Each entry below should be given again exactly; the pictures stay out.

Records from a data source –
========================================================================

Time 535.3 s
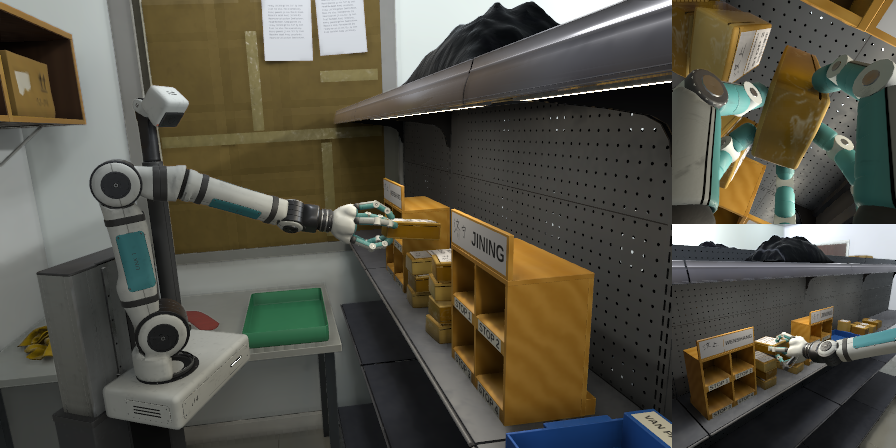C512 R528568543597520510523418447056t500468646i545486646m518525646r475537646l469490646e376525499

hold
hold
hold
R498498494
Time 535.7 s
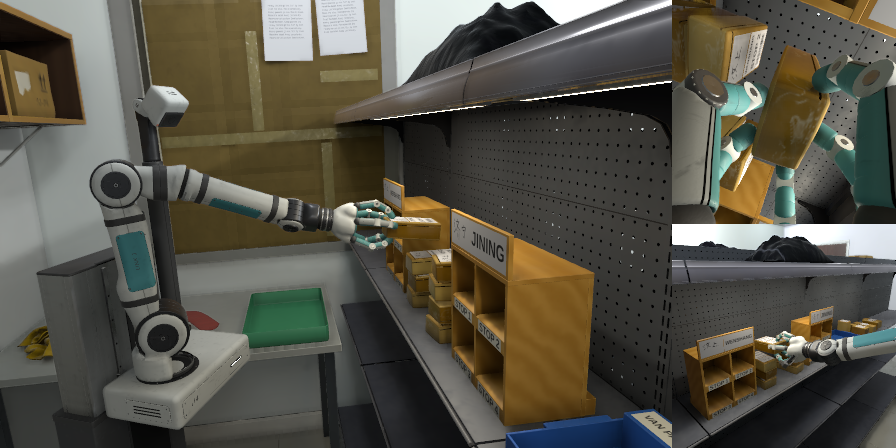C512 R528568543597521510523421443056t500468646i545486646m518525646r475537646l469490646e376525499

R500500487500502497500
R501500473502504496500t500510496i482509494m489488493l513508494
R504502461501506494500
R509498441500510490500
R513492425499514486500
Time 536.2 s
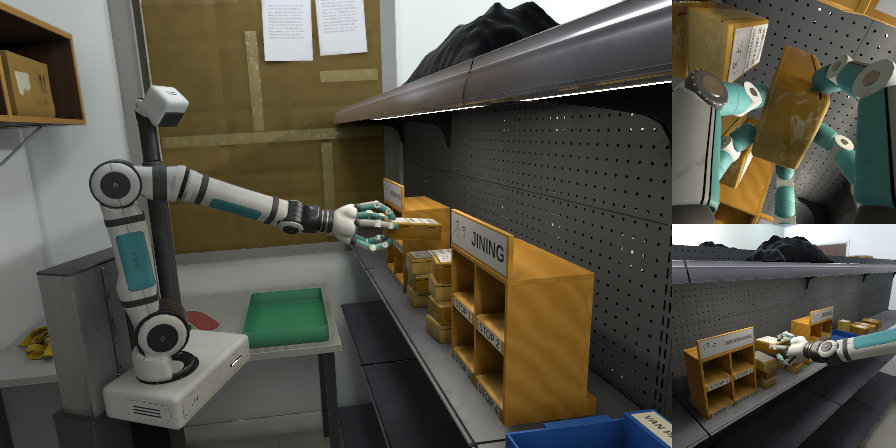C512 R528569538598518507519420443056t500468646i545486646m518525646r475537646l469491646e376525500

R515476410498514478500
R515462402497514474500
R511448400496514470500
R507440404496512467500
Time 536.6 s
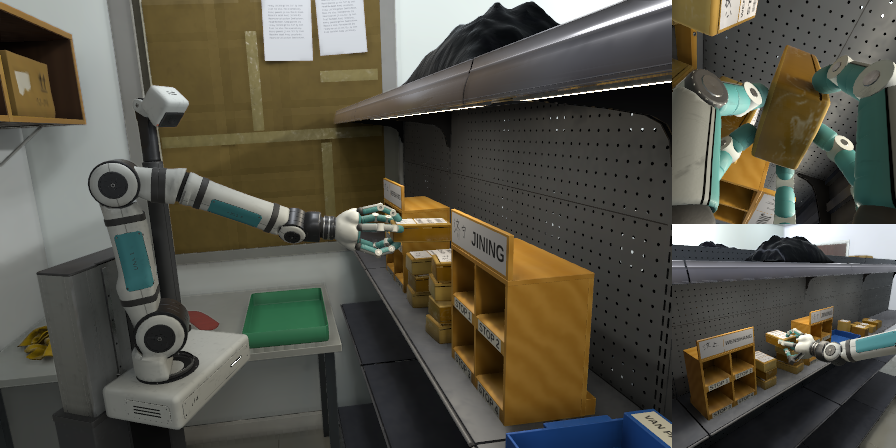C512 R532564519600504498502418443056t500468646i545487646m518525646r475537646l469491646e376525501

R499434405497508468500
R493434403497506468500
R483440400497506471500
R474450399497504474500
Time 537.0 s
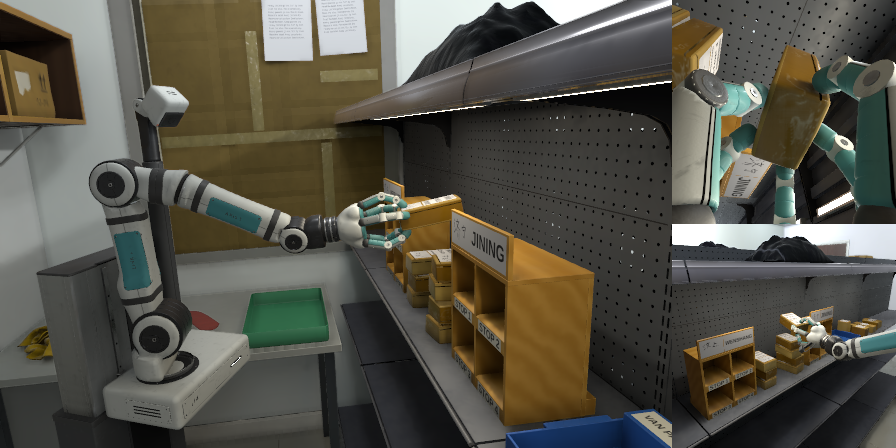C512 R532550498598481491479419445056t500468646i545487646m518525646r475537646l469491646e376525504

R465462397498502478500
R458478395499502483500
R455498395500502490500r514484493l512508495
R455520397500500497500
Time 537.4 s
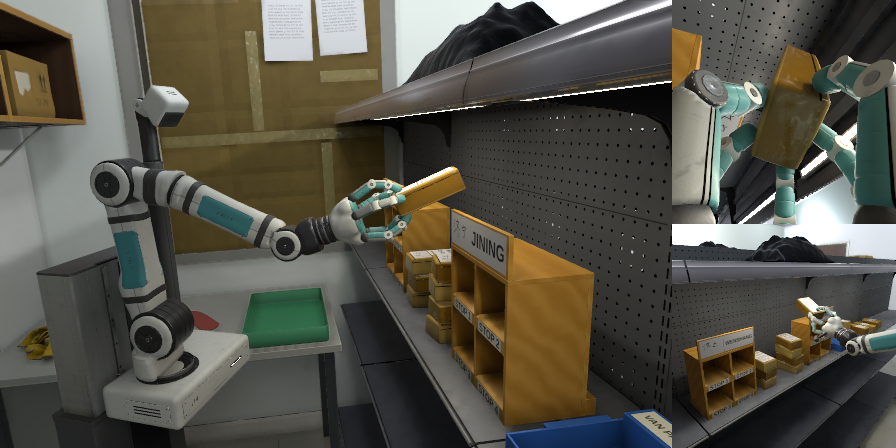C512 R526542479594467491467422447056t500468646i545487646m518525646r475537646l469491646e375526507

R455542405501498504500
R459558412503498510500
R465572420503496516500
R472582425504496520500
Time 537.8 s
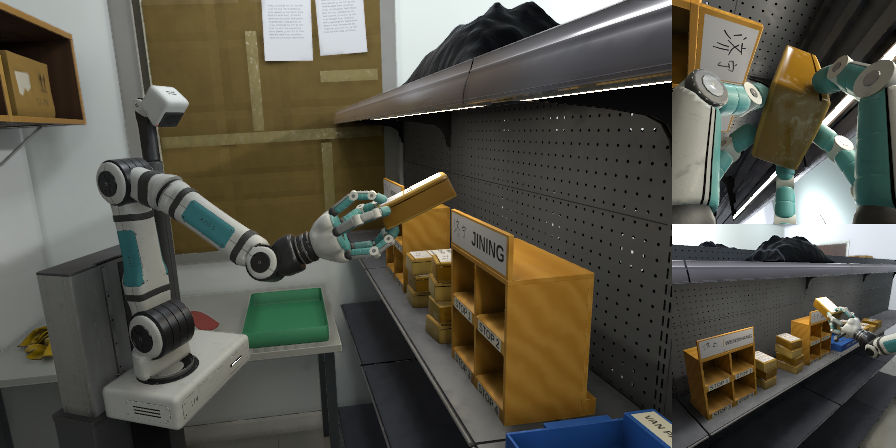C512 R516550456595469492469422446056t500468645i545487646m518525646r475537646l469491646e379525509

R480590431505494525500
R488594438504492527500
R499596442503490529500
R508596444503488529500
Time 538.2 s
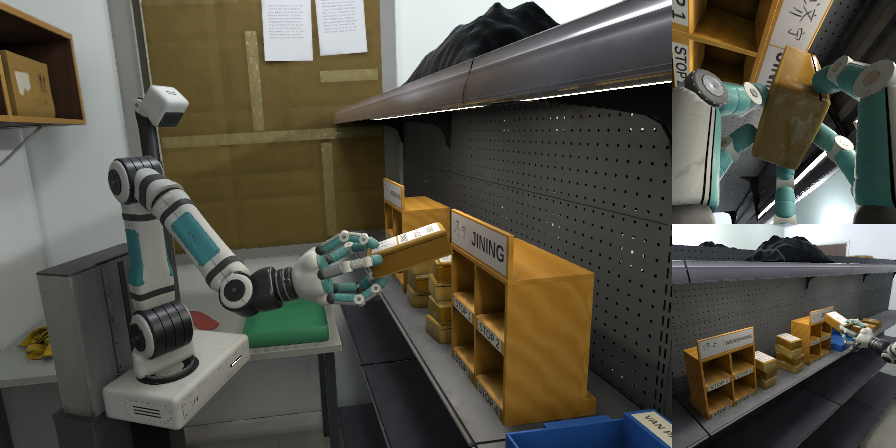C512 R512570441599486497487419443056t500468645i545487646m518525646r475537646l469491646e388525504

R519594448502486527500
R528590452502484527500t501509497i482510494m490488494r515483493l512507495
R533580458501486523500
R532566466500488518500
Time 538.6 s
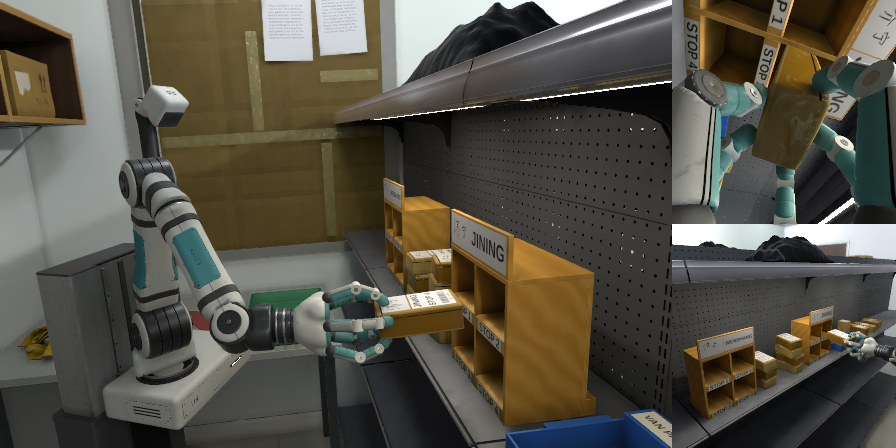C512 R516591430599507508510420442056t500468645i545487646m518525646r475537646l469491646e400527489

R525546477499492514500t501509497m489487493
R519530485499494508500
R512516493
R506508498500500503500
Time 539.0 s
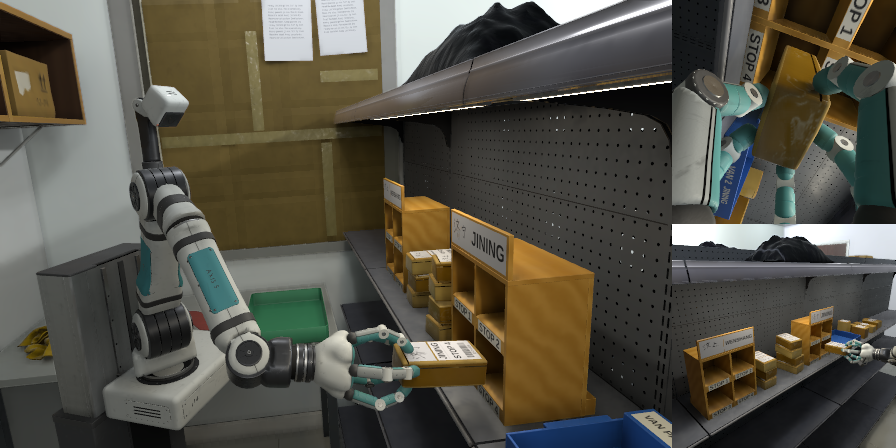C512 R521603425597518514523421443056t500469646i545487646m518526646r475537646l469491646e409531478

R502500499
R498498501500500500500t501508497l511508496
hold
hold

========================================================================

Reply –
Time 535.3 s
C512 R528568543597520510523418447056t500468646i545486646m518525646r475537646l469490646e376525499

hold
hold
hold
R498498494
Time 535.7 s
C512 R528568543597521510523421443056t500468646i545486646m518525646r475537646l469490646e376525499

R500500487500502497500
R501500473502504496500t500510496i482509494m489488493l513508494
R504502461501506494500
R509498441500510490500
R513492425499514486500
Time 536.2 s
C512 R528569538598518507519420443056t500468646i545486646m518525646r475537646l469491646e376525500

R515476410498514478500
R515462402497514474500
R511448400496514470500
R507440404496512467500
Time 536.6 s
C512 R532564519600504498502418443056t500468646i545487646m518525646r475537646l469491646e376525501

R499434405497508468500
R493434403497506468500
R483440400497506471500
R474450399497504474500
Time 537.0 s
C512 R532550498598481491479419445056t500468646i545487646m518525646r475537646l469491646e376525504

R465462397498502478500
R458478395499502483500
R455498395500502490500r514484493l512508495
R455520397500500497500
Time 537.4 s
C512 R526542479594467491467422447056t500468646i545487646m518525646r475537646l469491646e375526507

R455542405501498504500
R459558412503498510500
R465572420503496516500
R472582425504496520500
Time 537.8 s
C512 R516550456595469492469422446056t500468645i545487646m518525646r475537646l469491646e379525509

R480590431505494525500
R488594438504492527500
R499596442503490529500
R508596444503488529500
Time 538.2 s
C512 R512570441599486497487419443056t500468645i545487646m518525646r475537646l469491646e388525504

R519594448502486527500
R528590452502484527500t501509497i482510494m490488494r515483493l512507495
R533580458501486523500
R532566466500488518500
Time 538.6 s
C512 R516591430599507508510420442056t500468645i545487646m518525646r475537646l469491646e400527489

R525546477499492514500t501509497m489487493
R519530485499494508500
R512516493
R506508498500500503500
Time 539.0 s
C512 R521603425597518514523421443056t500469646i545487646m518526646r475537646l469491646e409531478

R502500499
R498498501500500500500t501508497l511508496
hold
hold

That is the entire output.